The first elements that establish the atmosphere of the story are actually found elsewhere: we're told it is sunset, which means the forest will be growing darker, and then his wife (Faith) says that she's especially worried about him tonight of all nights. Therefore, before we get the thoughts or description, we know tonight is special and growing darker.

When we get to the descriptions of the forest itself, Hawthorne piles on the adjectives and choose verbs that darken the atmosphere:
"He had taken a dreary road, darkened by all the gloomiest trees of the forest, which barely stood aside to let the narrow path creep through, and closed immediately behind. It was all as lonely as could be; and there is this peculiarity in such a solitude, that the traveller knows not who may be concealed by the innumerable trunks and the thick boughs overhead; so that with lonely footsteps he may yet be passing through an unseen multitude."

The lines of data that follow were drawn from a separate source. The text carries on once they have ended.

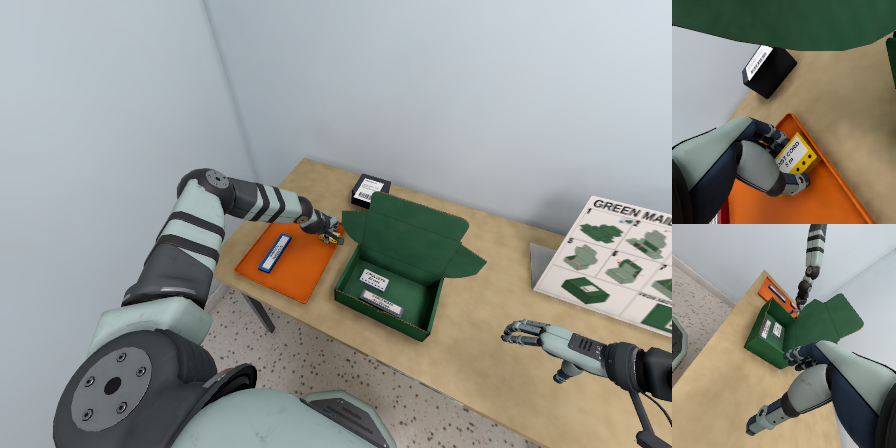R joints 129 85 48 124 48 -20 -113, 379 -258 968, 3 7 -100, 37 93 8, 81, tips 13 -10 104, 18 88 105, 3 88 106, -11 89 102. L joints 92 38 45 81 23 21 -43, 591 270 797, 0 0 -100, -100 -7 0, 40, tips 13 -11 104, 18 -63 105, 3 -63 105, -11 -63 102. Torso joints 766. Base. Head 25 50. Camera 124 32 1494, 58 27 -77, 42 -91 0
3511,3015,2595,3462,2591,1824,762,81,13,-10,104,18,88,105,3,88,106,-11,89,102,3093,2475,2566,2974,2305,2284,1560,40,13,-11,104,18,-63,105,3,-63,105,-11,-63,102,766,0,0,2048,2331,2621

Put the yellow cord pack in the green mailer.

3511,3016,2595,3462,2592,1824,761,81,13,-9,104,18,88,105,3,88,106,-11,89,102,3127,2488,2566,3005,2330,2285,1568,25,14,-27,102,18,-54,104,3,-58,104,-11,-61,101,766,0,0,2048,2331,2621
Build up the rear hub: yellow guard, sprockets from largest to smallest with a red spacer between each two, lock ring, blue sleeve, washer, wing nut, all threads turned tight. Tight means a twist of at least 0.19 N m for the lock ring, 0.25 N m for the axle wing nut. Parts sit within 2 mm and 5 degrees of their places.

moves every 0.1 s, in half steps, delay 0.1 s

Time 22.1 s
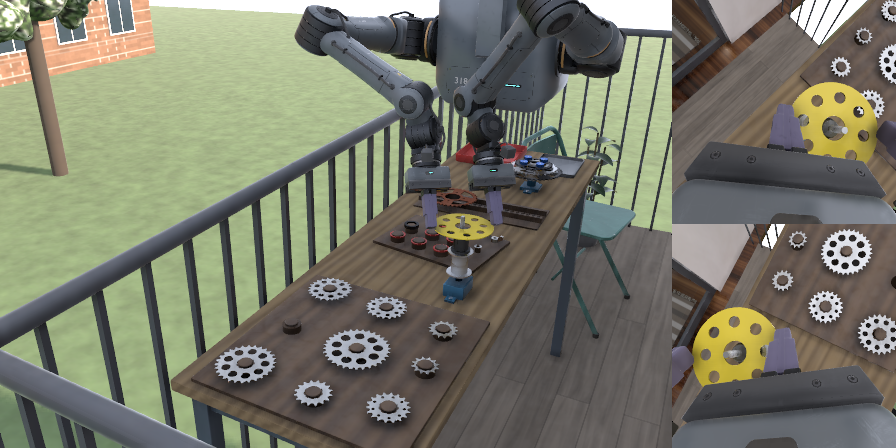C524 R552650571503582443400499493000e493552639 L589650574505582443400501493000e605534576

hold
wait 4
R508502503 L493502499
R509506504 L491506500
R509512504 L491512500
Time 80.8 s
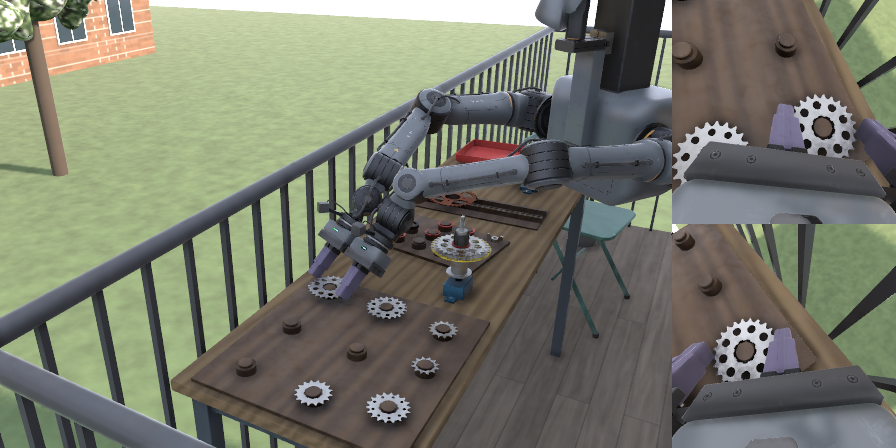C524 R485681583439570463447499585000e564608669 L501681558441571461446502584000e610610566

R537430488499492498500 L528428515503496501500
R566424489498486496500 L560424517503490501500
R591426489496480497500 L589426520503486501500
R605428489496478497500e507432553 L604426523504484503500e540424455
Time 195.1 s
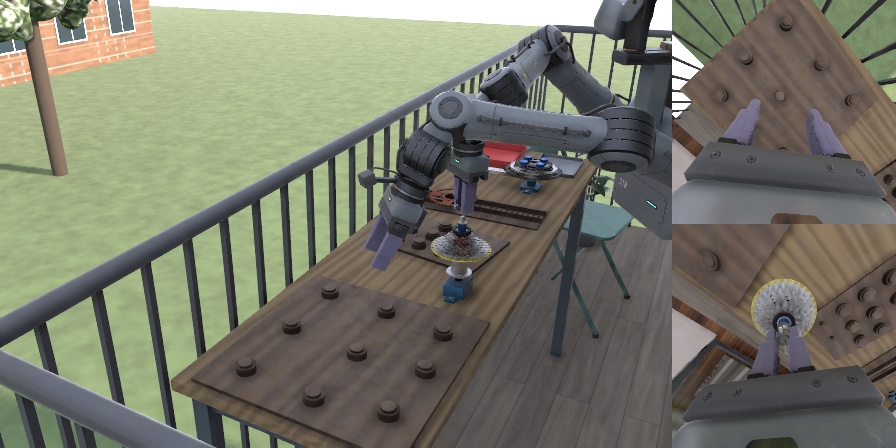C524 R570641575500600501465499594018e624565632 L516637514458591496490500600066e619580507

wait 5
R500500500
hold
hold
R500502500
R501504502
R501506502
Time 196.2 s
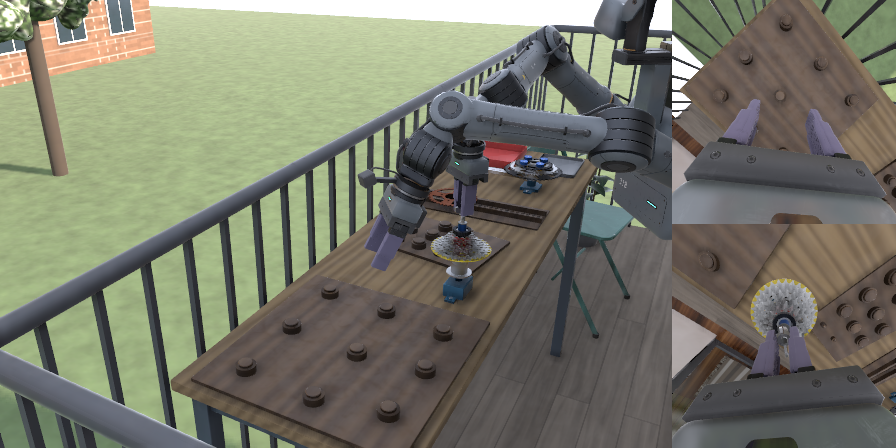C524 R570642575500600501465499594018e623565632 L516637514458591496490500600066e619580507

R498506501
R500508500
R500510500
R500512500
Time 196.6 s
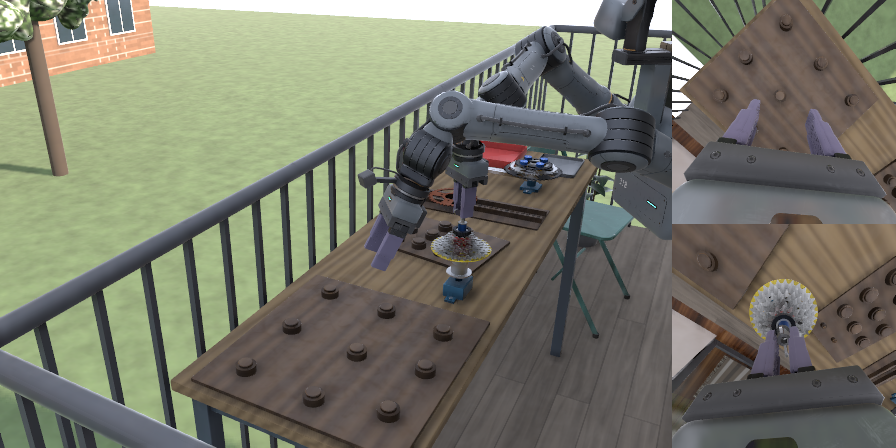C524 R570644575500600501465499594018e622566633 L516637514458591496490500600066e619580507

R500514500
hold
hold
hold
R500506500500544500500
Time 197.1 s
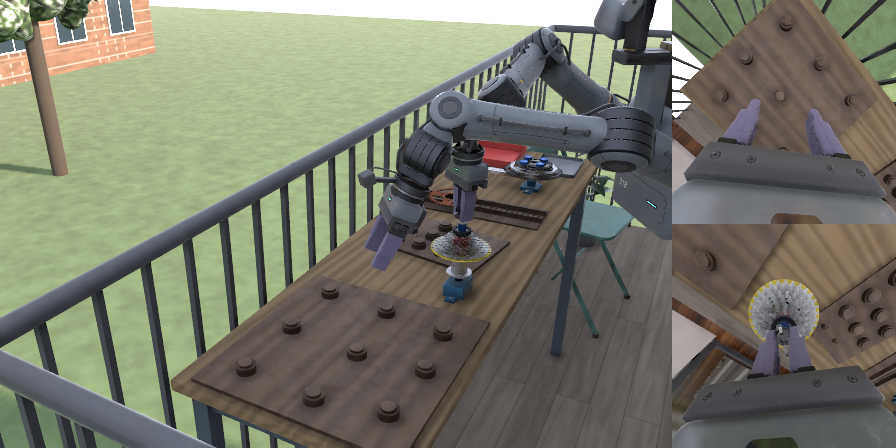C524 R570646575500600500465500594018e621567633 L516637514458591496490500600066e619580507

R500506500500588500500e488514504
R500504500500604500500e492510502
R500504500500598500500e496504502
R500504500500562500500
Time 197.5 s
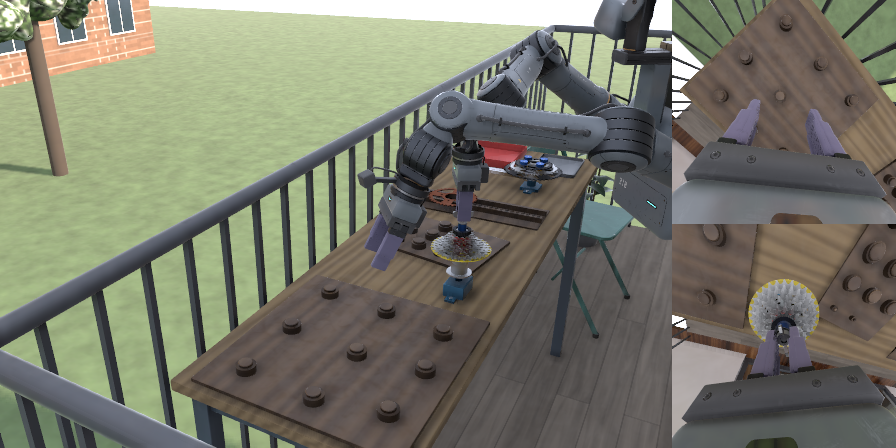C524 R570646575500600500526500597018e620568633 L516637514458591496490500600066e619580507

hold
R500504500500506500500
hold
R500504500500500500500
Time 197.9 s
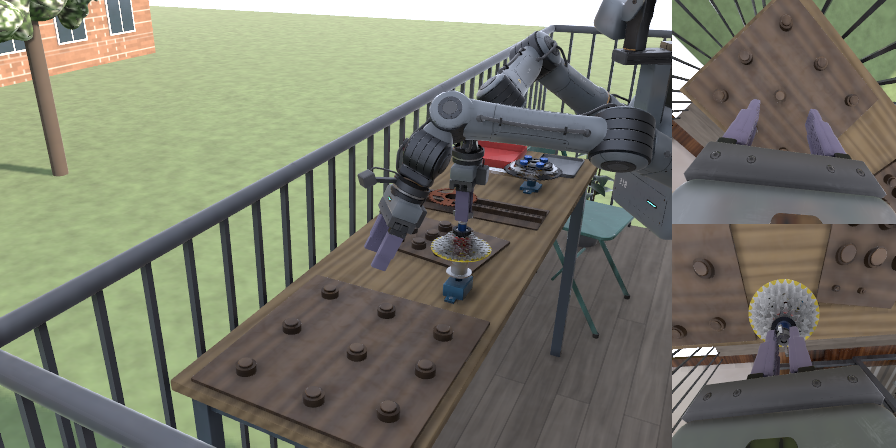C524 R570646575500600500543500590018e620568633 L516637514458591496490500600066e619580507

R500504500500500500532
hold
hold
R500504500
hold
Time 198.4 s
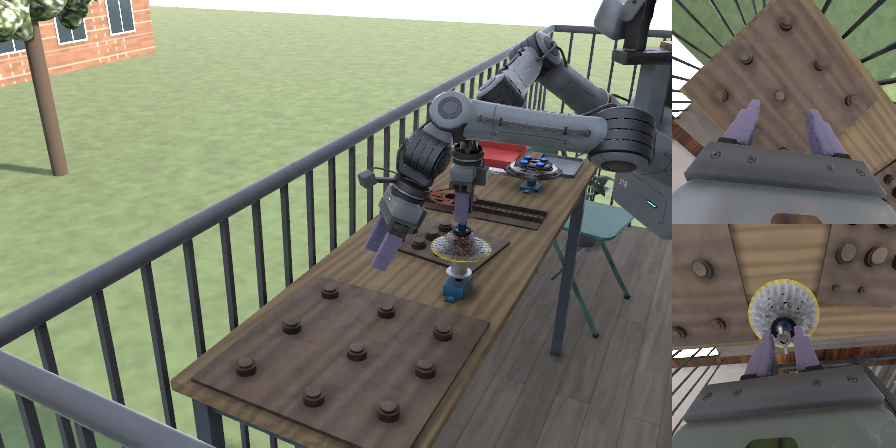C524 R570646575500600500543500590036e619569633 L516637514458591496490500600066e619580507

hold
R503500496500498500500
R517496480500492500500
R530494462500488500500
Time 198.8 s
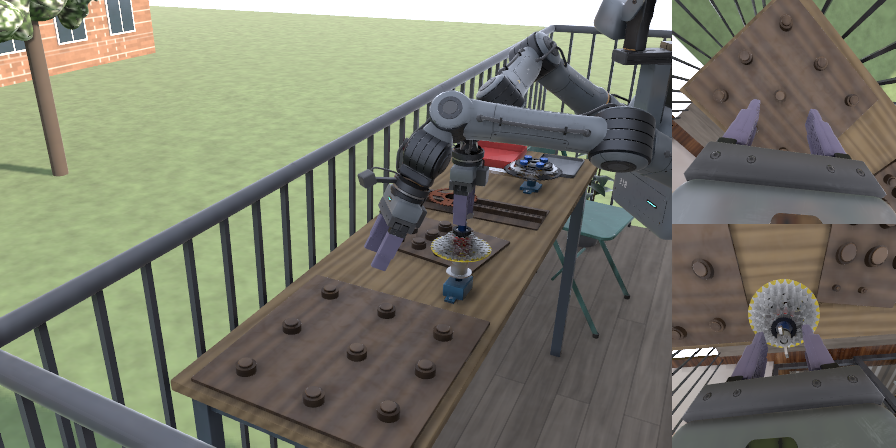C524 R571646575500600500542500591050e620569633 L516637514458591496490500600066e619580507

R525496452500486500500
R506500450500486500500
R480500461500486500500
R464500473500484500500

Look at how many words accent darkness and isolation—the trail closes behind him, all is hidden, dark, unseen, etc. So, the description essentially labels the literal and metaphorical path as evil, and sets the mood to match.

Brown's thoughts underscore this:
"There may be a devilish Indian behind every tree," said Goodman Brown to himself; and he glanced fearfully behind him as he added, "What if the devil himself should be at my very elbow!"

He turns the natural into the supernatural, and makes the world a fearful place.